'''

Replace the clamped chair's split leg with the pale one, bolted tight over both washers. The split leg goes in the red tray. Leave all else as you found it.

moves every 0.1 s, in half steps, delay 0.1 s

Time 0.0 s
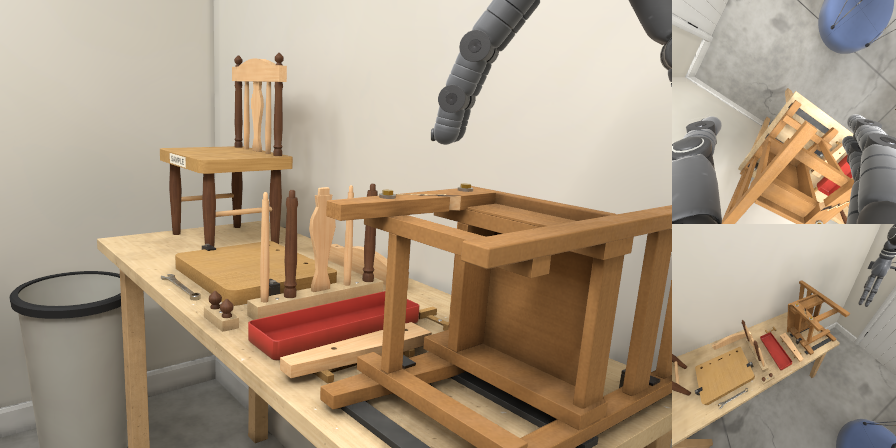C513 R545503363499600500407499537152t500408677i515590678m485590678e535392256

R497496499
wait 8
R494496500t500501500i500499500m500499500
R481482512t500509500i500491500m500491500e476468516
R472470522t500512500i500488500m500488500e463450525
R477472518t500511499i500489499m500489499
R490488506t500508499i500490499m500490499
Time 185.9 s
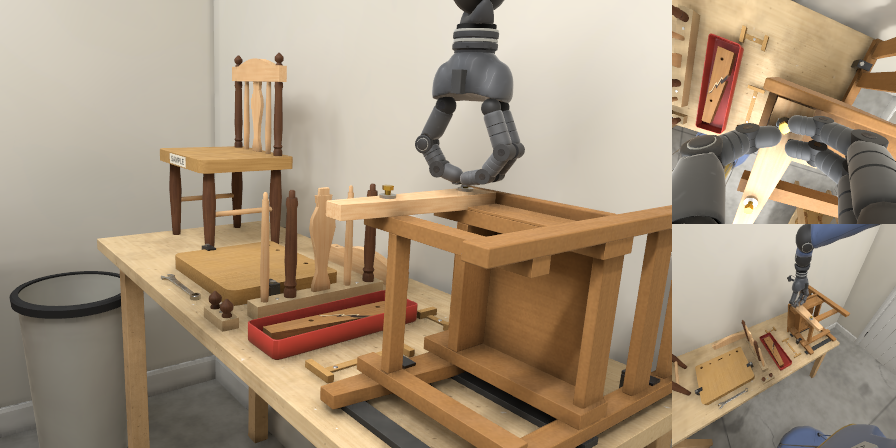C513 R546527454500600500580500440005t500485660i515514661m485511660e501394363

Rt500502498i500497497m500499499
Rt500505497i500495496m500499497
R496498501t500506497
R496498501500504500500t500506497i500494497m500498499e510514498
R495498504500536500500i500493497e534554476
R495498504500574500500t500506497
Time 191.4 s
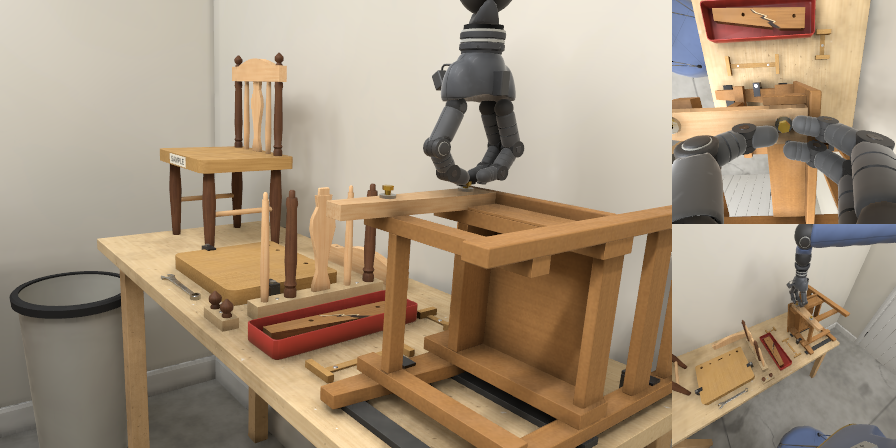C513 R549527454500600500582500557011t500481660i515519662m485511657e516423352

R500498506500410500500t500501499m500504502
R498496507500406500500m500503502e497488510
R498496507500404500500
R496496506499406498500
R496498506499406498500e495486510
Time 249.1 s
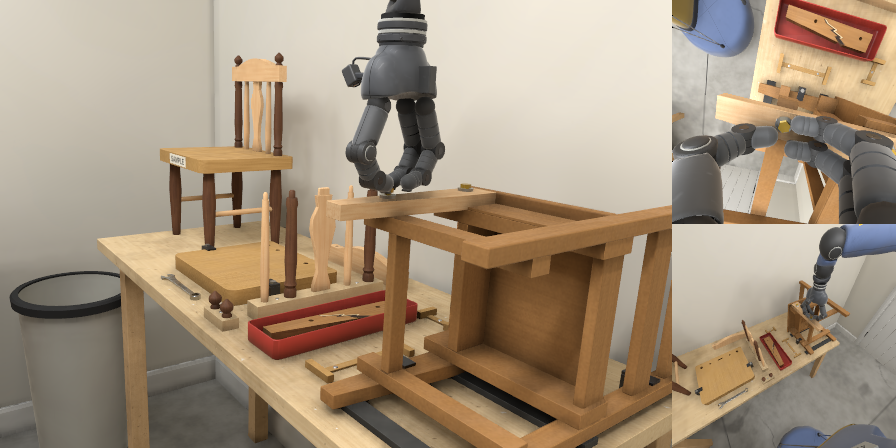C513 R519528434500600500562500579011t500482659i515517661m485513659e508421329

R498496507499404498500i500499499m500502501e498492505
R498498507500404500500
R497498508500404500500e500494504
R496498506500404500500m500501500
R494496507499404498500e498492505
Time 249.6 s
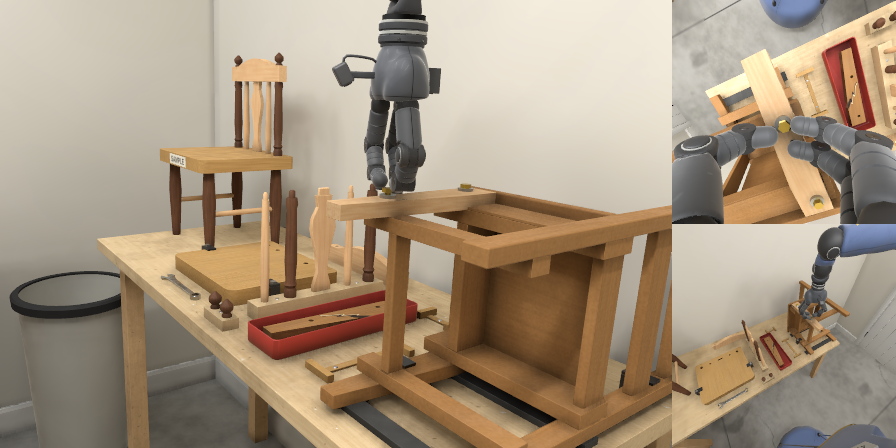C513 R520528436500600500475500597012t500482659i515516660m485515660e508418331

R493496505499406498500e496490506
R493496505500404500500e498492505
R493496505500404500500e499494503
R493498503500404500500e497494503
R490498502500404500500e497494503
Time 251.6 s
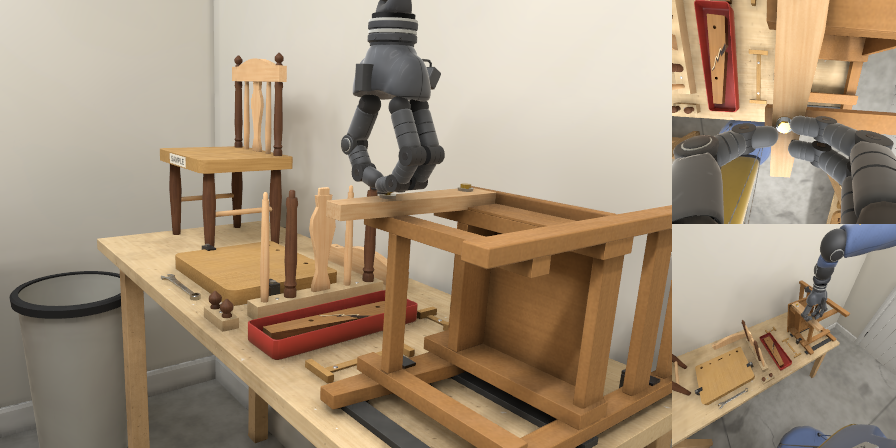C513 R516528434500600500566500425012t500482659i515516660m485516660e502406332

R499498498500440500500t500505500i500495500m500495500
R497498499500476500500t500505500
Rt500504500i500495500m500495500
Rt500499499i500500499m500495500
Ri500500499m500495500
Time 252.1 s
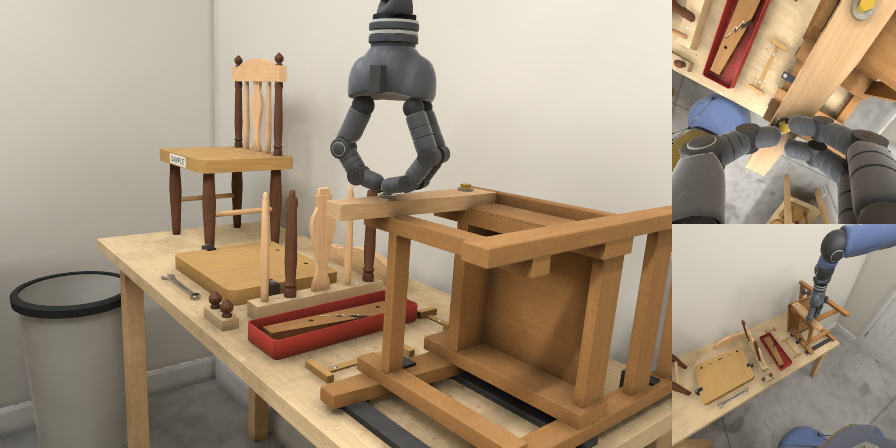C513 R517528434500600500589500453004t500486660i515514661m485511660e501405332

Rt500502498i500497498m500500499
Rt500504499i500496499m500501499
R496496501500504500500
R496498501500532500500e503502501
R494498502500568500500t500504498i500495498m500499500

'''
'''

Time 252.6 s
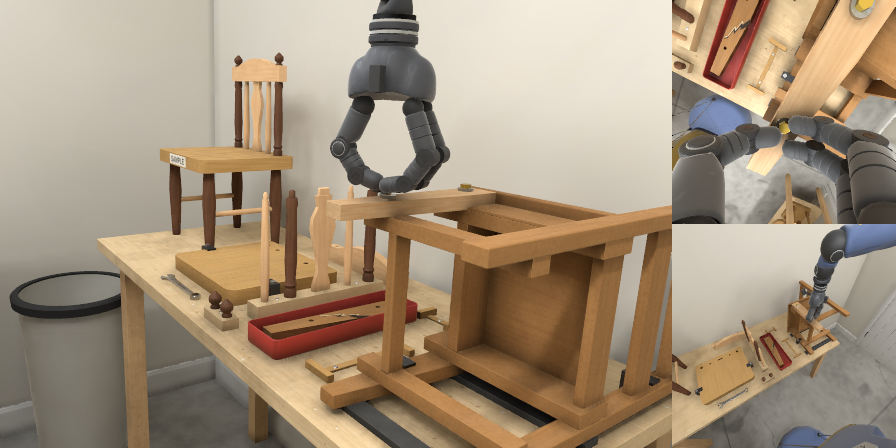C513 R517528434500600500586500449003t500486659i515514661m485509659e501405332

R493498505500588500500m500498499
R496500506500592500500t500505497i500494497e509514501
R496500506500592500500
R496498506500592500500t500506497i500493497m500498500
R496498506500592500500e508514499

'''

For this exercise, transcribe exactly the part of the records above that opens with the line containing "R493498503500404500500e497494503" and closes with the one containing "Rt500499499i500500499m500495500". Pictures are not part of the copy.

R493498503500404500500e497494503
R490498502500404500500e497494503
Time 251.6 s
C513 R516528434500600500566500425012t500482659i515516660m485516660e502406332

R499498498500440500500t500505500i500495500m500495500
R497498499500476500500t500505500
Rt500504500i500495500m500495500
Rt500499499i500500499m500495500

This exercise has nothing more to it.